Gumercindo, outro dos filhos de seu Tioca, quis saber, indignado:
-- Gente, num tem justiça nessa terra, não!? A gente se mata de trabaiá e um dia chega umas pessoa qui nem sabe pegá no cabo da inchada, e toma nossa terra e expulsa a gente!...
-- Mas pai tava na Janaúba. Deixa ele falá o qui resolveu lá - o aparte foi de Florêncio, filho mais velho de seu Tioca.
Seu Tioca olhou para o filho mais velho, e seu semblante transmitia tristeza profunda.
-- É, meu fio, eu fui na Janaúba, caçá nossos direito, mais num incontrei não – falou seu Tioca, continuando – Fui nas puliça e lá mim dissero qui eu tinha qui falá cum o delegado. Fui no delegado e ele mim disse qui esse problema num é dele, é das puliça – fez uma pausa, suspirou fundo e continuou – Voltei nas puliça e o comandante delas num quis mais mim recebê. Um dos puliça, um qui fica na porta, mim falô prá aceitá a proposta do povo de Montes Claro, qui seria bem mió prá nóis.
Gumercindo se levantou, esbravejando:
-- Intão o negóço tem qui cê resolvido é na bala, mesmo!

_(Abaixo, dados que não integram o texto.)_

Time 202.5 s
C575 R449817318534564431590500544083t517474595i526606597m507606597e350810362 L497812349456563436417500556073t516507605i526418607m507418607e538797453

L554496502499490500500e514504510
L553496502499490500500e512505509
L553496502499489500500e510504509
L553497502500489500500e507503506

-- Ispera aí, Gumercindo! Interveio Agnelo, apaziguador. – Cê isqueceu qui ocêis tudo tem fio prá criar? Vê se toma juízo, homi. Difunto num sustenta família, não.

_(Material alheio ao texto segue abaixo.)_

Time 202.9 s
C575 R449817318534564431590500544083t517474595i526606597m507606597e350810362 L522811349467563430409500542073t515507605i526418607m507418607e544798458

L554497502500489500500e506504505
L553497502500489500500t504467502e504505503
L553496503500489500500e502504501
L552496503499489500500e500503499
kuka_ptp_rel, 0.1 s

-- Cê fala assim só purquê é o caçula, Agnelo, num teve qui trabaiá igual nóis. E o pai mais a mãe sempre protegero ocê, inté mandaro ocê istudá na Janaúba e nós não. Ficamo aqui igual burro, sem nem sabê lê! Revoltou-se Juvêncio.

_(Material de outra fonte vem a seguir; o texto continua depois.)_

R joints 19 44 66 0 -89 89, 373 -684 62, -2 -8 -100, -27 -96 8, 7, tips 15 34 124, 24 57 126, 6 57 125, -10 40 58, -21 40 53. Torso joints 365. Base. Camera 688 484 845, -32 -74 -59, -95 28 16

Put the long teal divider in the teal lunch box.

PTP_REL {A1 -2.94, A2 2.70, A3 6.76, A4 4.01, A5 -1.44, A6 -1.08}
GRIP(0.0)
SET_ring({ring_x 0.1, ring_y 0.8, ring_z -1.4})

Agnelo levantou-se e dirigindo a todos falou:
-- Né bem assim, não. Ocês num foram prá escola porque num quisero. E eu nunca tive priguiça de trabaiá, não. Mais o istudo é a mió coisa qui um pai pode dá prus fio.
Todos calaram-se, cabisbaixos. Agnelo continuou, desta vez dirigindo-se ao seu pai:
-- Óia, pai, um amigo meu de Janaúba, do tempo da iscola, mim disse qui conhece uma pessoa na cidade de Montes Claro, que pode ajudar a gente. Ele até já cunversou com essa pessoa sobre nóis e marcou uma reunião, cumigo.
Seu Tioca olhou para o filho, com o orgulho transparecendo em sua face. Todos voltaram suas atenções para Agnelo, pois de repente ele se tornava a única esperança da família. Seu Tioca falou:
-- Intão, meu fio, amanhã cê já pode tomá providênça prá viaje – voltando-se para os outros filhos, seu Tioca completou, orgulhoso: -- Viu, num foi bom dá istudo pro seu irmão?!
Nesse instante o barulho de um tiro de espingarda agita a mornidão da noite. Todos se levantam, em sobressalto, vasculhando a escuridão com os olhos, e nem notam que Agnelo leva ambas as mãos ao peito, depois contempla-as, ensanguentadas. Cambaleia e ampara-se na parede da casa. Balbucia: -- Mãe...
Cai de joelhos, e lentamente tomba ao solo.
Dona Marcionilia aparece na porta, tateando com a bengala: -- Qui baruio foi esse, Tioca? Cadê meu fio, Agnelo? Agnelo, cadê ocê, meu fio, responde prá sua véia mãe, pelo amor de Deus!!!
Todos voltam os olhos para o local onde antes estivera Agnelo, e não o vêem.
Seu Tioca tira o chapéu da cabeça e aperta-o contra o peito, enquanto ajoelha-se junto ao corpo ensangüentado e sem vida de seu filho caçula, no que é acompanhado por seus filhos genro e noras.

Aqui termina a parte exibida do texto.